Dividend: OSK’s annual divided is $1.48 per share, which translates to a yield of about 1.82% at the stock’s current price. It also marks an increase from $.96 per share, per annum around the middle of 2018, $1.20 per share in 2020 and $1.32 per share in 2021. An increasing dividend is a strong sign of management’s confidence in its business plan and operating model. Even with the increase, it is also worth noting that OSK maintains a conservative payout ratio; the current annualized dividend is less than 25% of the company’s total earnings per share over the last twelve months.
Price/Book Ratio: there are a lot of ways to measure how much a stock should be worth; but I like to work with a combination of Price/Book and Price/Cash Flow analysis. Together, these measurements provide a long-term, fair value target at about $107 per share. That suggests the stock is trading at a tempting discount, with 31% upside from the stock’s current price. It’s also worth noting that in the last quarter, this same analysis yielded a long-term, fair value target at around $132.
Technical Profile
Here’s a look at the stock’s latest technical chart.

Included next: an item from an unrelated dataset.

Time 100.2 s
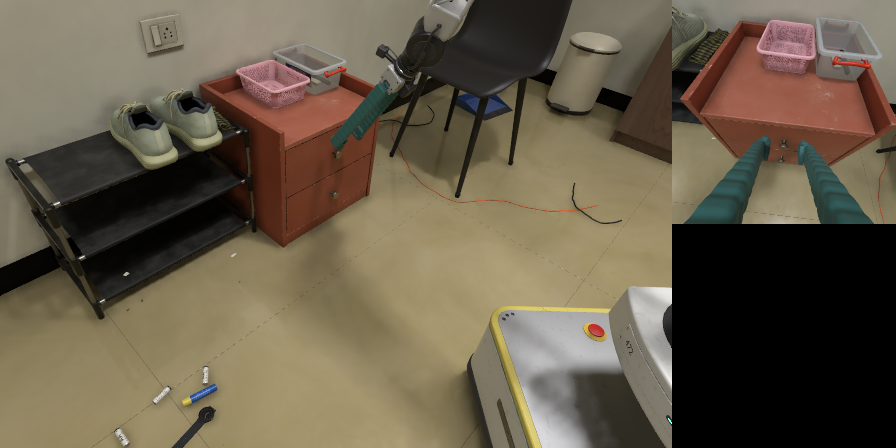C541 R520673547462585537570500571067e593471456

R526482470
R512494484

Current Price Action/Trends and Pivots: The red diagonal line measures the length of the stock’s downward trend from its June 2021 peak at around $126.50 to its recent 52-week low at around $80.60; it also informs the Fibonacci trend retracement lines shown on the right side of the chart. The stock has broken below last support at around $86 to mark immediate resistance at that level, establishing a new 52-week low yesterday. Considering the pace of bearish momentum, expected current support is hard to predict, but the distance between the the stock’s May pivot low at around $87 and its peak this month at around $98 could signal next support for the stock should be at around $77. If the stock can reverse its current momentum and push above $86, it should rally to test that last peak at around $98, and right around the 38.2% retracement line. For now, the stock looks more likely to keep falling.

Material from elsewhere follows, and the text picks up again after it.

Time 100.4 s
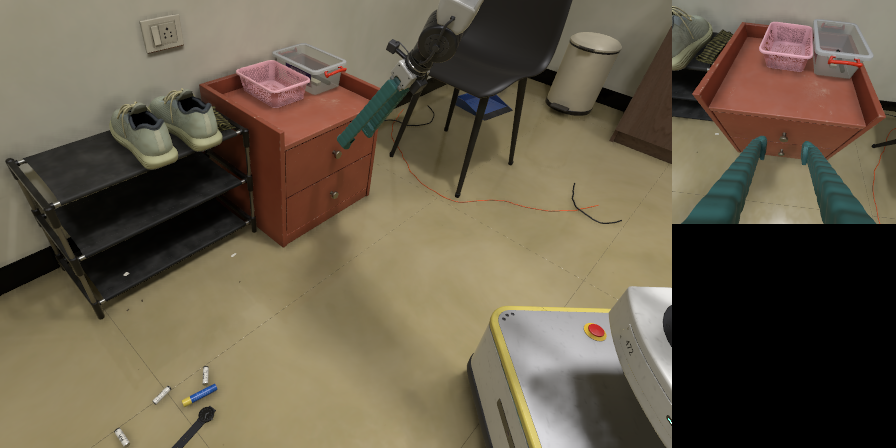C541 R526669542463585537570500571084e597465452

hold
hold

Near-term Keys: OSK’s value proposition might seem tempting right now, but I think the stock’s current, accelerating bearish momentum along with the red flags shown and the company’s balance sheet are strong reasons to hold off on using this stock as a legitimate value opportunity right now. If you prefer short-term trading strategies, a break above $86 could act as a signal to consider buying the stock or working with call options, using $98 as a useful, short-term profit target. If you want to bet on the stock’s current momentum, shorting the stock or buying put options right now has about $3.50 of downside opportunity to expected support in the $77 price area.